Policy Officer

Cyber Legal, Policy & Compliance Officer (Freelance)

We are looking for a strategic Lead Cyber Legal, Policy & Compliance Officer to join a long-term project. This role is pivotal in navigating the complex intersection of EU cybersecurity law, data protection, and operational risk management.

Project Overview

• Role: Lead Cyber Legal, Policy & Compliance Officer
• Type: Freelance / Contractor
• Duration: Long-term project
• Start Date: July 2026
• Capacity: 3 days per week
• Location: Luxembourg (EU Nationality Required)

Role Scope & Responsibilities

The successful candidate will serve as the primary authority on regulatory adherence, ensuring the organization meets all statutory obligations while fostering a culture of security awareness.
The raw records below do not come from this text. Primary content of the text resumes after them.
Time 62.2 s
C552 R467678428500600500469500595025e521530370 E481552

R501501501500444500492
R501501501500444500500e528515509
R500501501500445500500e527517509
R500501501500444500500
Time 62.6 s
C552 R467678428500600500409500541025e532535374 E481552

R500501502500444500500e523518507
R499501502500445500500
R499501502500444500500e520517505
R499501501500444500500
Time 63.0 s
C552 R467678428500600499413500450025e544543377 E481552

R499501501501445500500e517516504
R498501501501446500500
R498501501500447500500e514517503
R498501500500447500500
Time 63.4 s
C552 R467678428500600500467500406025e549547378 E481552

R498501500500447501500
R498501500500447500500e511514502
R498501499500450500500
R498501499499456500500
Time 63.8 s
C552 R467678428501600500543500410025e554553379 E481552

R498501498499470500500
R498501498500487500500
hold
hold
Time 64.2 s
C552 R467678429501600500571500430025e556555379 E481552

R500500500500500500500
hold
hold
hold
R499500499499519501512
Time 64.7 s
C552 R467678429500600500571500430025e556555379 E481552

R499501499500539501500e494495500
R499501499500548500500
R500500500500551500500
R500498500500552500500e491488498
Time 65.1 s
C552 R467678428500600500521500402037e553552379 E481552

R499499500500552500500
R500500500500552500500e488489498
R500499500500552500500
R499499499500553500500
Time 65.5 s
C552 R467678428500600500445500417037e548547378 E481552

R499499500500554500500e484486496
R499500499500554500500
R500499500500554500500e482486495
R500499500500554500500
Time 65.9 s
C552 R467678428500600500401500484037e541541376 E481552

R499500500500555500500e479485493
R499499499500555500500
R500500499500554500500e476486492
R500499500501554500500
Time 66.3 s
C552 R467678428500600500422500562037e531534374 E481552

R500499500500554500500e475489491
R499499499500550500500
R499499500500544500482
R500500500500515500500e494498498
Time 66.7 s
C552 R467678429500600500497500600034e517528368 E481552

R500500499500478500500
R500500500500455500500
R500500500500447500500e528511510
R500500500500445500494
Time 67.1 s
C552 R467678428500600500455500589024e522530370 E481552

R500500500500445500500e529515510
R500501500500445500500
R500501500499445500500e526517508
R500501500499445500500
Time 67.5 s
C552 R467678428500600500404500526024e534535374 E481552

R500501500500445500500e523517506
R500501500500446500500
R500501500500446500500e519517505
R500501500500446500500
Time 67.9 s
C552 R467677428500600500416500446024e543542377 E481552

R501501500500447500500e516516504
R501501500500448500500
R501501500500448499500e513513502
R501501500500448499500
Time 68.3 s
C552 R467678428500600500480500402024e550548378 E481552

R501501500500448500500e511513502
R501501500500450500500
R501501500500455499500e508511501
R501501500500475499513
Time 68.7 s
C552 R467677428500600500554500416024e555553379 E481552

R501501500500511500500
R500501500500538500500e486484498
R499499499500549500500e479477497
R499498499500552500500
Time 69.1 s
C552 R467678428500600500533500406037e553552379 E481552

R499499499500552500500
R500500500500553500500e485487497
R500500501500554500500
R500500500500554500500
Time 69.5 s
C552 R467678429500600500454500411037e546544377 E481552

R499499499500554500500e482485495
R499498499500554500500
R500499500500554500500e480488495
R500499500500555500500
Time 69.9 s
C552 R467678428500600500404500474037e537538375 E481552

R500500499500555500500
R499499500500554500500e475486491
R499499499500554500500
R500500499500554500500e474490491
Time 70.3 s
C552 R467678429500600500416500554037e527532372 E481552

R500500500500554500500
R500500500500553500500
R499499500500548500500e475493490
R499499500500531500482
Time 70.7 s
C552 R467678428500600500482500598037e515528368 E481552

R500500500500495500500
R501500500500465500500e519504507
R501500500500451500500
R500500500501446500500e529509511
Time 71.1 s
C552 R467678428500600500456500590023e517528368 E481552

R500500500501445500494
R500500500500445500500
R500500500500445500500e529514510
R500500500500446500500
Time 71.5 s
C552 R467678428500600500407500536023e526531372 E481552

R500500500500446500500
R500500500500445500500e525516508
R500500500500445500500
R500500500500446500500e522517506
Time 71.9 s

• Regulatory Oversight: Monitor and ensure full compliance with EU cybersecurity directives (e.g., NIS2) and data protection regulations.
• Risk Management: Drive the adoption of robust cybersecurity risk management measures across the organization.
• Reporting Obligations: Oversee mandatory incident reporting and formal information-sharing protocols with relevant authorities.
• GDPR Stewardship: Ensure comprehensive GDPR compliance for all processes involving personal data.
• Management Advisory: Inform senior leadership on matters of legal liability, compliance status, and mandatory training requirements.

Key Deliverables

1. Compliance Manual: A comprehensive guide detailing policies, procedures, and internal controls.
2. Compliance / Gap Analysis Report: Periodic assessments identifying misalignments with EU regulations and providing remediation roadmaps.
3. Data Protection Impact Assessment (DPIA): Detailed analysis for all high-risk data processing activities.
4. Cyber Incident Report: Legal and compliance-focused documentation for regulatory filing following an incident.

Required Qualifications & Skills

Mandatory Requirements:

• Expertise: Significant experience in EU cyber law, policy drafting, and regulatory compliance.

Relevant Certifications (minimum one):

• ISACA CDPSE (Certified Data Privacy Solutions Engineer)
• ISACA CISM (Certified Information Security Manager)
• CISSP (Certified Information Systems Security Professional)

Technical & Soft Skills:

• Profound knowledge of GDPR and the evolving EU cybersecurity legislative landscape.
• Ability to translate complex legal requirements into actionable technical policies.
• Strong diplomatic and advisory skills for communicating liability risks to management.